For the first actual lab, I learned many new techniques used for viewing and identifying morphological structures of fungi. These techniques include slide mounting with both squash mount and tape mounts, cell-counting with a hemacytometer, and utilizing a dichotomous key for identification of fungi. Several cultures of various fungal genera were also available for observation and identification. Below, I will summarize my experience with each technique as well as provide information regarding the different fungal cultures I observed.
Techniques.
Squash-mount.
The first technique I learned was the squash mount. A drop of sterile water is first placed in the middle of a clean glass slide. While keeping the culture plate at the base of the bunsen burner, a probe is then sterilized via open flame, the lid of the plate is opened slightly, and the probe is cooled by sticking the tip in a clean area of agar. Fungal material is then gently scraped from the culture and the lid of the plate is closed again. The material that has adhered to the probe can then be deposited into the water droplet on the slide. After this transfer, the coverslip is then placed on top of the inoculated droplet and air bubbles are pressed out from under the slip with the blunt end of the probe. Now the slide is ready for viewing under the compound microscope. Hooray! I made approximately 20 different slides with this technique.
Tape-mount.
Another slide-making technique that I had never heard of prior to last week is called a tape mount. Again, a drop of sterile water is placed in the center of a clean glass slide (the water is optional, but I found that it helps with the quality of the image produced by the microscope). Instead of inoculating with a sterile tool, a length of scotch tape (approximately 2cm) is taken and is just barely allowed it to make contact with the fungal substrate. This is then placed over the drop of water on the slide. Ideally, the ends of the tape are supposed to stay dry and adhere to the slide. This type of mount is supposed to be good for seeing conidiophores; however, I found out very quickly that I am not very good at making these types of mounts as I kept collecting a ridiculous amount of spores. This made it difficult to see anything under the microscope. I made around 5 slides this way and decided that I was going to have more luck using the first technique. However, I will practice this technique every lab period.
Cell counting.
We watched a video on the methodology behind counting cells using a hemocytometer (http://www.youtube.com/watch?v=pP0xERLUhyc). A dilution is made of the appropriate fungus and squirted into a special (very expensive) glass slide with tiny quadrants. These quadrants (and the use of a hand counter) allow for simple counting of both viable and dead cells. I practiced making one dilution and looked at it under the microscope; however, I did not actually try to count any cells. I definitely need more practice on this and hope to gain more experience as the labs continue.
Dichotomous key
We were introduced to several keys that will be helpful in identifying fungus this semester. The one I will likely be utilizing the most is the Illustrated Genera of Imperfect Fungi by Barnett and Hunter. I have already purchased a copy and am excited to start using it in the next lab. Although I did look through the pictures in the key to compare with what I was seeing on my slides, I did not actually start going through the couplets. I would like to think that I am wise enough now to know that it is more time-efficient and less stressful to get acquainted with a new type of organism by a few casual observations before trying to delve into details that I am not familiar, or comfortable, with identifying just yet. As Lab 1 was the very first time I had ever observed a fungus under the scope, I was not about to try to take it through a key. I will begin keying out specimens this week in lab and hopefully become proficient at it by the end of the semester.

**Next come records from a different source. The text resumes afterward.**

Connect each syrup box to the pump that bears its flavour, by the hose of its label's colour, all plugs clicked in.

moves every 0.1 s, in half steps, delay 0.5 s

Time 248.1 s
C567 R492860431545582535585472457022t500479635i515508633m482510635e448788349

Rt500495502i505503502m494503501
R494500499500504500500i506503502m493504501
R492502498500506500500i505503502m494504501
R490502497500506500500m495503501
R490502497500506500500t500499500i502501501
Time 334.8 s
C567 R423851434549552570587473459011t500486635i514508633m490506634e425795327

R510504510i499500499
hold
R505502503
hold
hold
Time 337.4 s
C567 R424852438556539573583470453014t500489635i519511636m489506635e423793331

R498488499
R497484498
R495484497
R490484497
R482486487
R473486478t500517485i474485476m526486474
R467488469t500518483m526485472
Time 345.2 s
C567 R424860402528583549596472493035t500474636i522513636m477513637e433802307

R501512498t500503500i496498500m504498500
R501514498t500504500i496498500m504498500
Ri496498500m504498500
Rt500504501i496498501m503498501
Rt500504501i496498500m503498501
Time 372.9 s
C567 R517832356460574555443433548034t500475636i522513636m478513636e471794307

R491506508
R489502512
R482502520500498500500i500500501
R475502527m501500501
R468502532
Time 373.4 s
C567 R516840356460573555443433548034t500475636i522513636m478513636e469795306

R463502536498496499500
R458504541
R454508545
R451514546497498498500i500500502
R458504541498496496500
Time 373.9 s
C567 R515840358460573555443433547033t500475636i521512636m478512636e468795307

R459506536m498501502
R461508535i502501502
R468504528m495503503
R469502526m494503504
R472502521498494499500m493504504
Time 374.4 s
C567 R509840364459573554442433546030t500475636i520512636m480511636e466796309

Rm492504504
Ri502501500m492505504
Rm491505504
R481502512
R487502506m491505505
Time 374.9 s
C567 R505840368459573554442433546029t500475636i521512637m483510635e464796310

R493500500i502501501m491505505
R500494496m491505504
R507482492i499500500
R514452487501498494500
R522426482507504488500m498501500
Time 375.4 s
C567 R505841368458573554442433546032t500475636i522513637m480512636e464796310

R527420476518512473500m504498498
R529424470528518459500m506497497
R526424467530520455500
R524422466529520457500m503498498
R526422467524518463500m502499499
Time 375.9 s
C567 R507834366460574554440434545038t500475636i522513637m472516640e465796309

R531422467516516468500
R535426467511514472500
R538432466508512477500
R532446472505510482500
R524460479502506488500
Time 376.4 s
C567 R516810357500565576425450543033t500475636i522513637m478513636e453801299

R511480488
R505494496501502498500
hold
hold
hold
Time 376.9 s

Just so it doesn't seem like I am a TOTAL noob, I do have a lot of experience working with both compound and dissecting scopes. I have made thousands of slides of nearly microscopic mites and extensively used dichotomous keys to ID numerous types of arthropods. So, even though I have never used these particular techniques before doesn't mean that they are completely foreign to me.
Observations of Fungal Cultures
We were allowed to observe different fungal cultures in this lab in order to start getting familiar with basic morphology of different genera. I observed the followings fungi:
1. Aspergillua niger
2. Alternaria brassicicola
3. Thielaviopsis basicola
4. Cladosporium sp.
Fungus 1: Aspergillus niger.
I was able to see many conidia, but it was very hard to find the conidiophore of this fungus. I spent a lot of time doing different types of mounts, but I never saw one on my own. The conidia were spherical and formed long chains (Fig. 1).
Fig. 1 Hand-drawing of the spherical conidia of Aspergillus niger from my lab notebook. |
Fungus 2: Alternaria brassicicola.
I was still only able to see the conidia on my own slides, but I believe I saw the conidiophore of these on some of my labmate's slides. Conidia were linked in short and long chains, had a more rectangular appearance, and usually terminated in a knob-like structure (Fig. 2).
Fig. 2 Hand-drawing of the conidia of Alternaria brassicocola from my lab notebook. |
Fungus 3. Thielaviopsis bassicola.
I finally saw a conidiophore with this species! I was very excited about this. Conidia occurred in what seemed like two different types of spores. The first type consisted of very long, thin, rectangular cells, and the second type consisted of more oval-like spores. I believe the second type is referred to as the aleuriospore, in which the spore is further subdivided by a variable number of cells (Fig. 3).
Fig. 3 Hand-drawing of conidia and conidiophore of Thielaviopsis bassicola from my lab notebook. |
Fungus 4. Cladosporium sp.
I was also able to easily see the conidiophore on this fungus. It was very long, slender, and rectangular, and terminated in many small spherical conidia (Fig. 4).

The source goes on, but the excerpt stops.